CAPEC-475: Signature Spoofing by Improper Validation
An adversary exploits a cryptographic weakness in the signature verification algorithm implementation to generate a valid signature without knowing the key.
CAPEC-608: Cryptanalysis of Cellular Encryption
The use of cryptanalytic techniques to derive cryptographic keys or otherwise effectively defeat cellular encryption to reveal traffic content. Some cellular encryption algorithms such as A5/1 and A5/2 (specified for GSM use) are known to be vulnerable to such attacks and commercial tools are available to execute these attacks and decrypt mobile phone conversations in real-time. Newer encryption algorithms in use by UMTS and LTE are stronger and currently believed to be less vulnerable to these types of attacks. Note, however, that an attacker with a Cellular Rogue Base Station can force the use of weak cellular encryption even by newer mobile devices.

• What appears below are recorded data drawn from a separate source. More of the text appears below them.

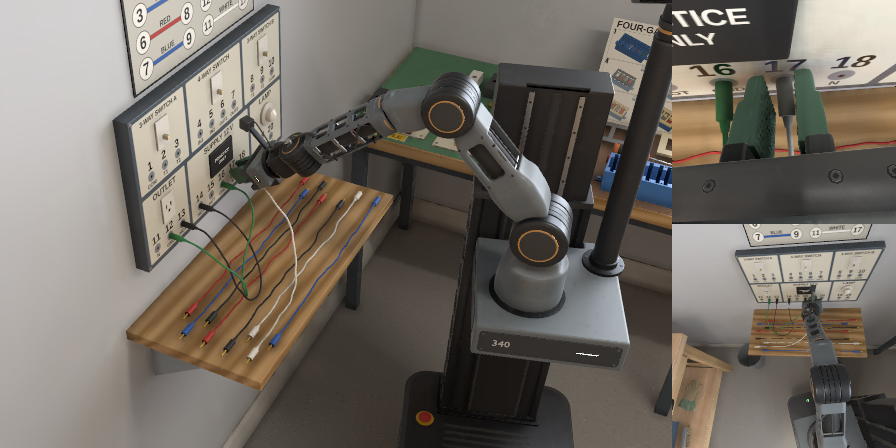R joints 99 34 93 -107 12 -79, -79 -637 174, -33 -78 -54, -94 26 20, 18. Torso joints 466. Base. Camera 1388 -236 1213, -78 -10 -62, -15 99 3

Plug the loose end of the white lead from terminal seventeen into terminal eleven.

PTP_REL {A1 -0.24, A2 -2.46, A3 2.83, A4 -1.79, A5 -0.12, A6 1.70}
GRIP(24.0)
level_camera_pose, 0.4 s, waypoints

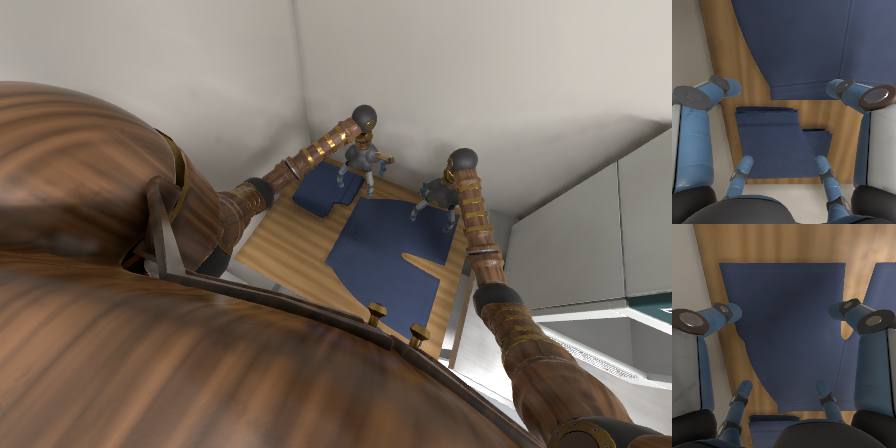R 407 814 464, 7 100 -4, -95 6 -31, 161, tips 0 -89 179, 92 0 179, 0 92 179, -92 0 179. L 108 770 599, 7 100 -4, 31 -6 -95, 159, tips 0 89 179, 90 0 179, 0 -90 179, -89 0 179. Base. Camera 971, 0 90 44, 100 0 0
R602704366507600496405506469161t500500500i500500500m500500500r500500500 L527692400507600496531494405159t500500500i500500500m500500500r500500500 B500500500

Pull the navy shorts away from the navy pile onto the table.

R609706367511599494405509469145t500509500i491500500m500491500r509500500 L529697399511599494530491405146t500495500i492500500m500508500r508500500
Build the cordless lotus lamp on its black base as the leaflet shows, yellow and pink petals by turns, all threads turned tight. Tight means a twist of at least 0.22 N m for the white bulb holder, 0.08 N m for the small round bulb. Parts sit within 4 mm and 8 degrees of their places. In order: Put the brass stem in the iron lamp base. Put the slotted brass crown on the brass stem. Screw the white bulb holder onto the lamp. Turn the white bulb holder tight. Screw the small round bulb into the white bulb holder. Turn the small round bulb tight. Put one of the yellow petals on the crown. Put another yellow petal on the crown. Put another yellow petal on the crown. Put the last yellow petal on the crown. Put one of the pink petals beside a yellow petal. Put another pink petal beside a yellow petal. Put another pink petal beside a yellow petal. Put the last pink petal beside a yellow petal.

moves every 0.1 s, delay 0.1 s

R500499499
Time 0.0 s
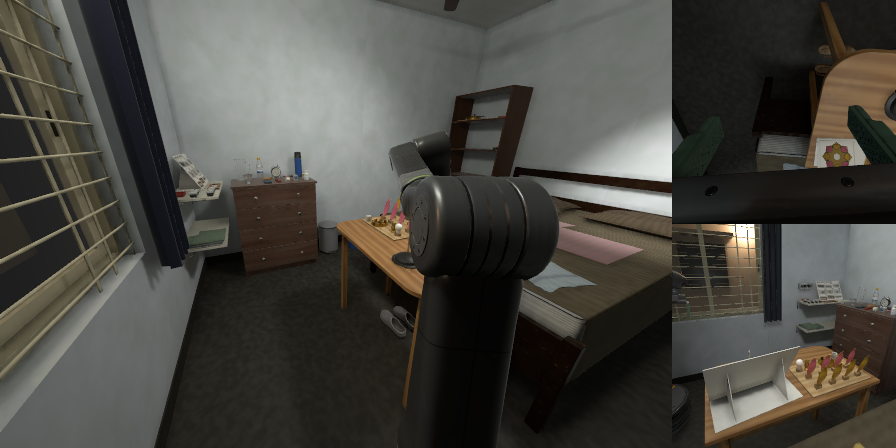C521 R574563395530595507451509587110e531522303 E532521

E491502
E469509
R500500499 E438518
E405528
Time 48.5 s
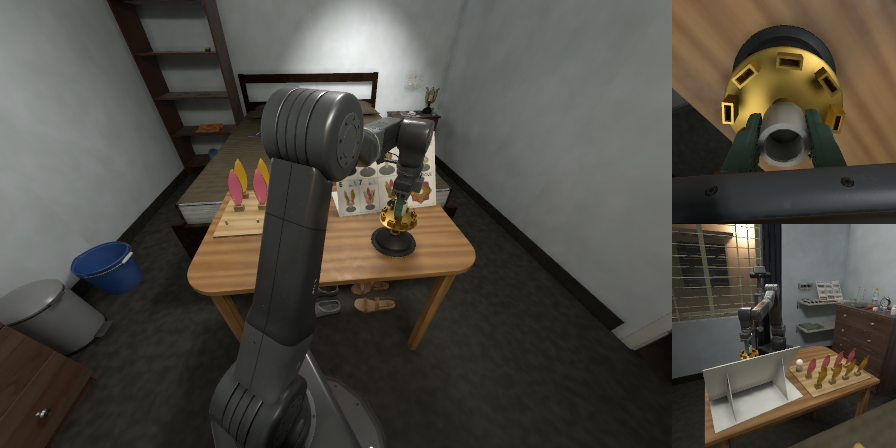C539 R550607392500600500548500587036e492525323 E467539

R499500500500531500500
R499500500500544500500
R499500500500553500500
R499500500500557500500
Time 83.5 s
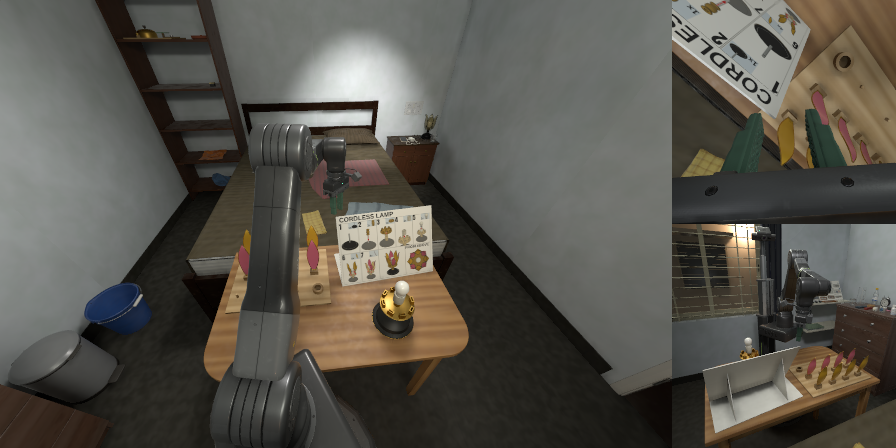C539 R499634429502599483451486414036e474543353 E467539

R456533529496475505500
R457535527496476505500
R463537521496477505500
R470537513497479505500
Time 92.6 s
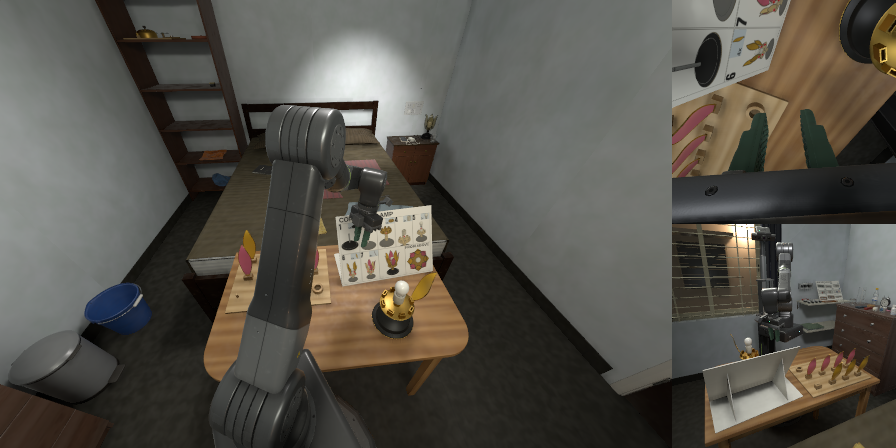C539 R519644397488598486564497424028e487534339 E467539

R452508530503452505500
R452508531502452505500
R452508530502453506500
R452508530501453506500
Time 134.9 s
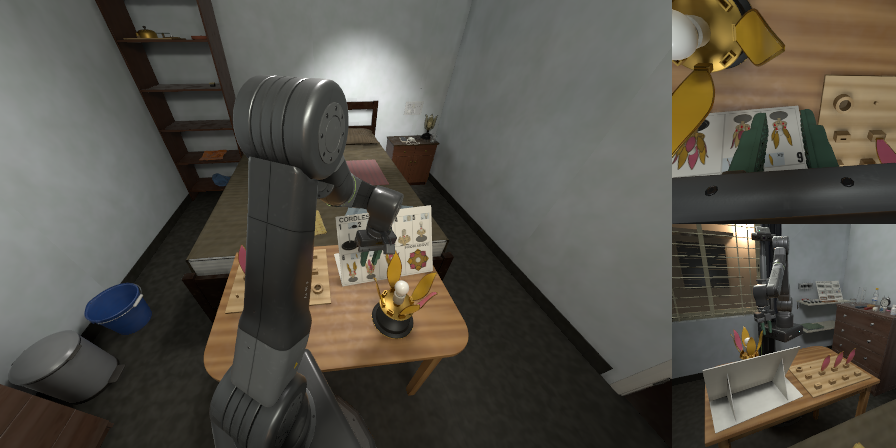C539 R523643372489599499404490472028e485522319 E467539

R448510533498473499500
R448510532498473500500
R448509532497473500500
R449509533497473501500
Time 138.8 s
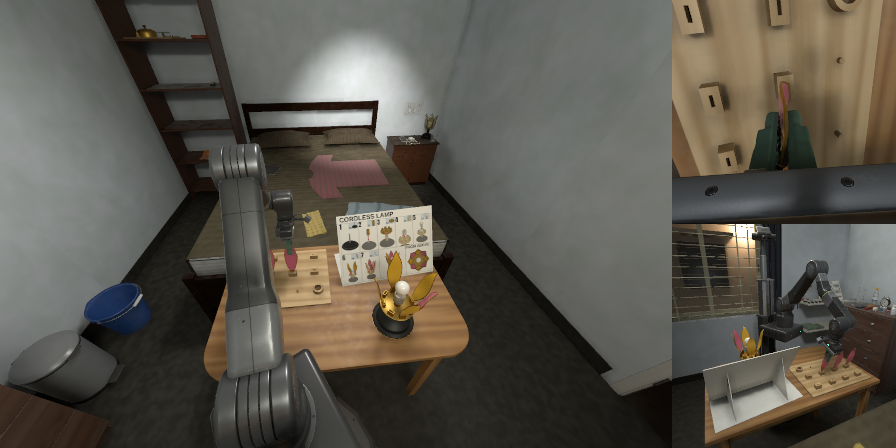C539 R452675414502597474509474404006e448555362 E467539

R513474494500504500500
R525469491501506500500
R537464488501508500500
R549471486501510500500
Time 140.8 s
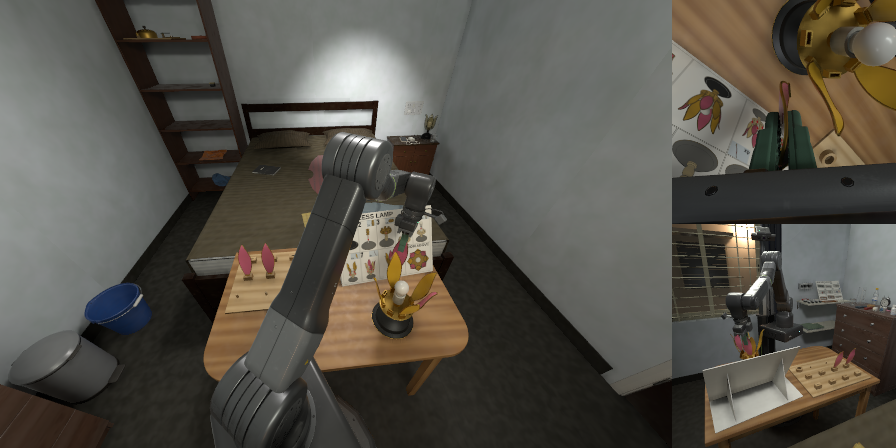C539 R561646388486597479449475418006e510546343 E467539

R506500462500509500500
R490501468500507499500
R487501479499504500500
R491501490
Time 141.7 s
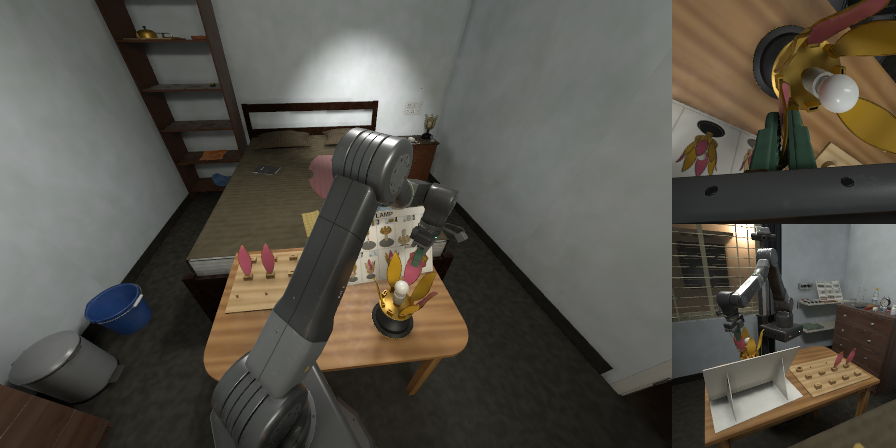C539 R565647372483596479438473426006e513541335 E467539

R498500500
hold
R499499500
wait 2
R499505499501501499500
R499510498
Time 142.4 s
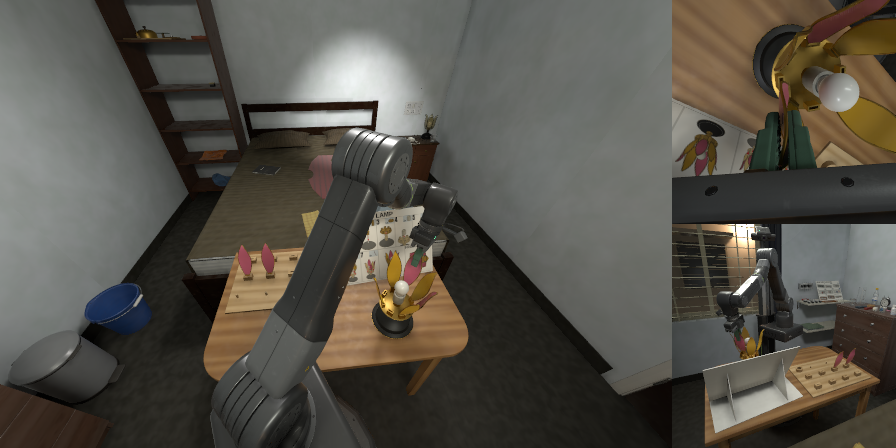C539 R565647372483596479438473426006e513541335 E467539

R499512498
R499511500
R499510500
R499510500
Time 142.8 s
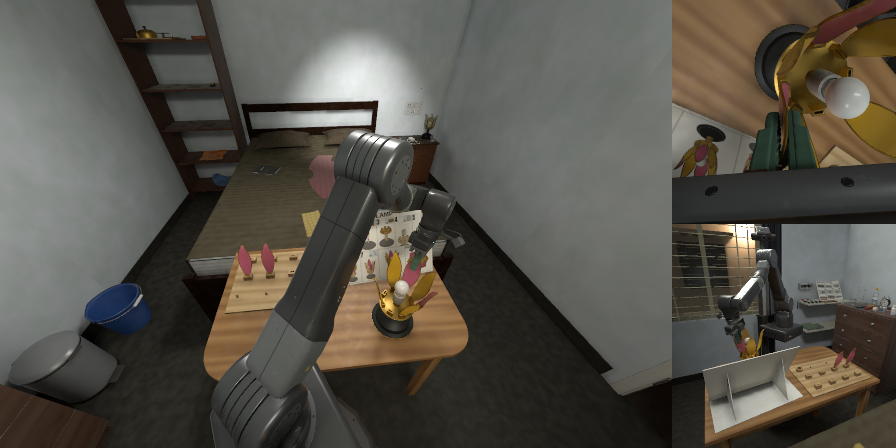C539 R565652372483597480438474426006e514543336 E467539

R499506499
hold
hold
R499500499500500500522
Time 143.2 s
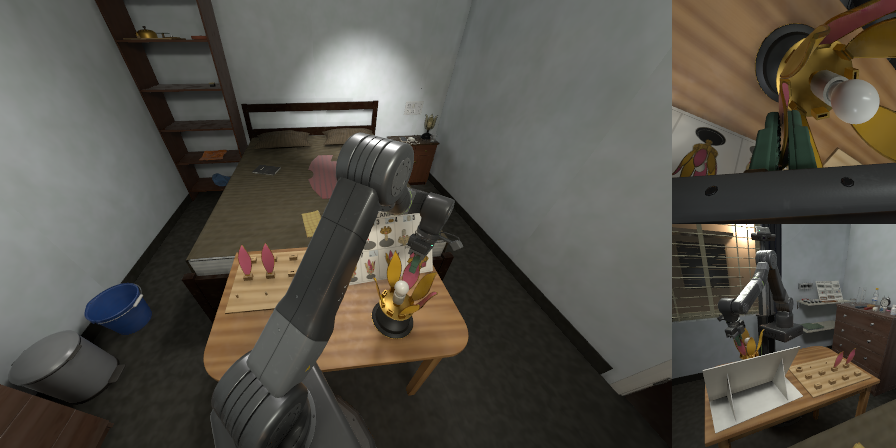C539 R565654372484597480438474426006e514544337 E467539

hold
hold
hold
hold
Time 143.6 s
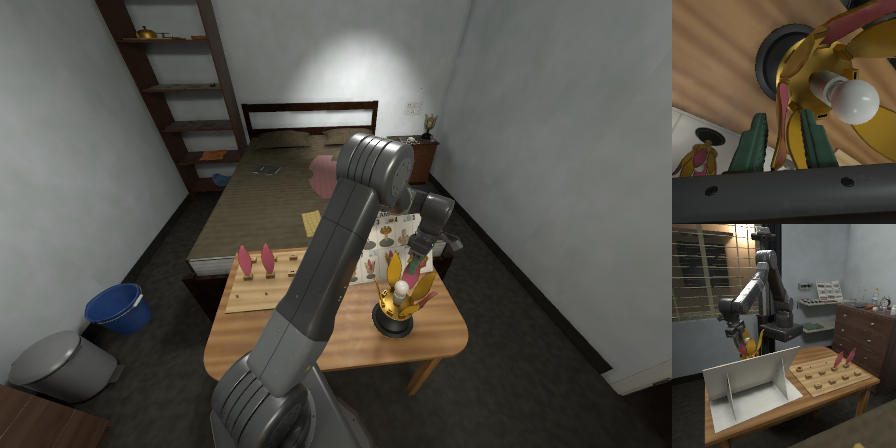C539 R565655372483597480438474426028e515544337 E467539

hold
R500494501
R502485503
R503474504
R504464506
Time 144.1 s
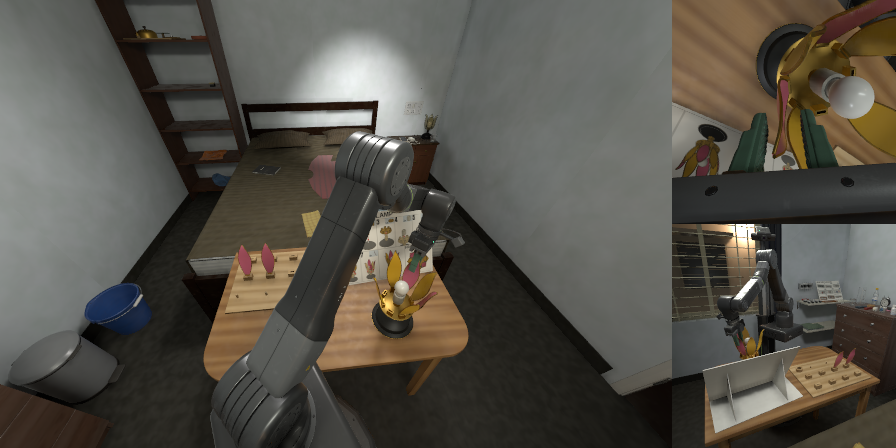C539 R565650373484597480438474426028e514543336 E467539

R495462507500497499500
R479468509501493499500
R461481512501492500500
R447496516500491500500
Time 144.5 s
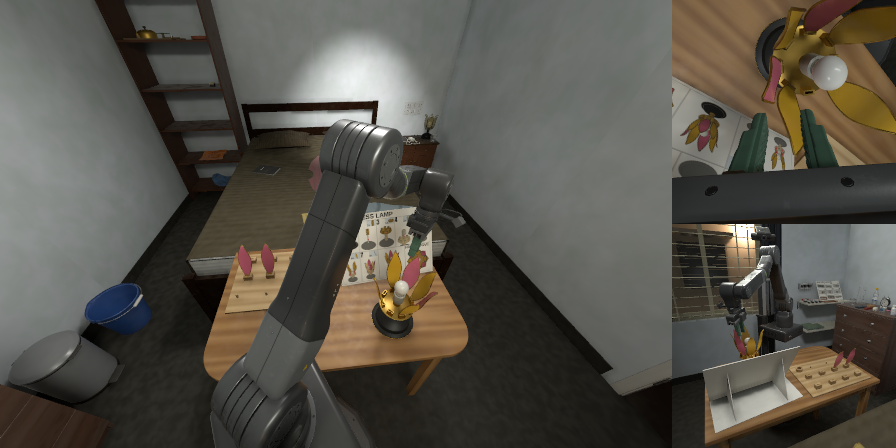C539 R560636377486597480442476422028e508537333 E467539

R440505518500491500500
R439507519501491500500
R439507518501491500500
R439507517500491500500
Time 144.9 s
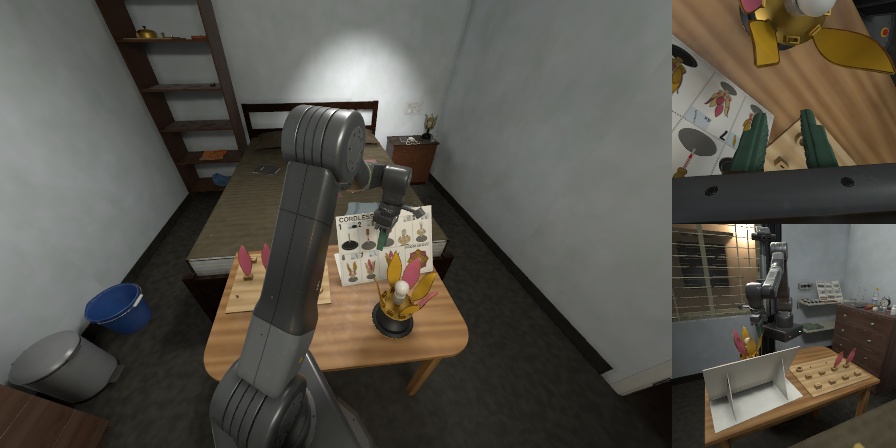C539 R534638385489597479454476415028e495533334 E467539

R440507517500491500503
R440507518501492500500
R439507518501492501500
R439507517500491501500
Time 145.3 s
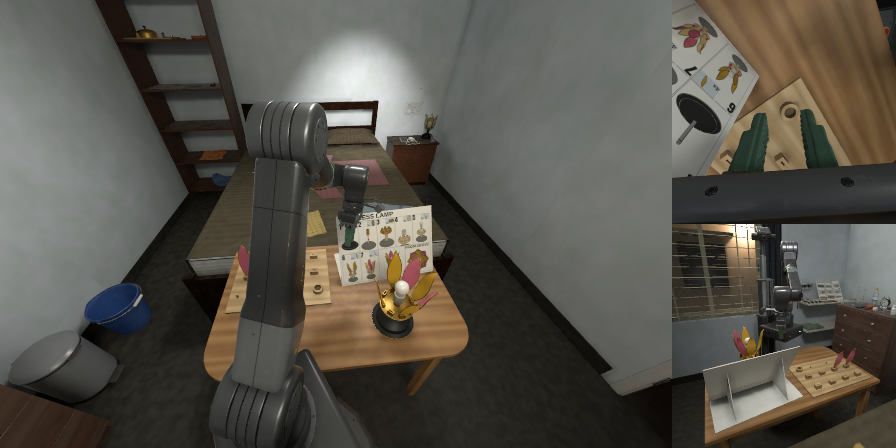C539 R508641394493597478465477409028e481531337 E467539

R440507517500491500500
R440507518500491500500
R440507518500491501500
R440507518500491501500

CAPEC-614: Rooting SIM Cards
SIM cards are the de facto trust anchor of mobile devices worldwide. The cards protect the mobile identity of subscribers, associate devices with phone numbers, and increasingly store payment credentials, for example in NFC-enabled phones with mobile wallets. This attack leverages over-the-air (OTA) updates deployed via cryptographically-secured SMS messages to deliver executable code to the SIM. By cracking the DES key, an attacker can send properly signed binary SMS messages to a device, which are treated as Java applets and are executed on the SIM. These applets are allowed to send SMS, change voicemail numbers, and query the phone location, among many other predefined functions. These capabilities alone provide plenty of potential for abuse.
CAPEC-97: Cryptanalysis
Cryptanalysis is a process of finding weaknesses in cryptographic algorithms and using these weaknesses to decipher the ciphertext without knowing the secret key (instance deduction). Sometimes the weakness is not in the cryptographic algorithm itself, but rather in how it is applied that makes cryptanalysis successful. An attacker may have other goals as well, such as: Total Break (finding the secret key), Global Deduction (finding a functionally equivalent algorithm for encryption and decryption that does not require knowledge of the secret key), Information Deduction (gaining some information about plaintexts or ciphertexts that was not previously known) and Distinguishing Algorithm (the attacker has the ability to distinguish the output of the encryption (ciphertext) from a random permutation of bits).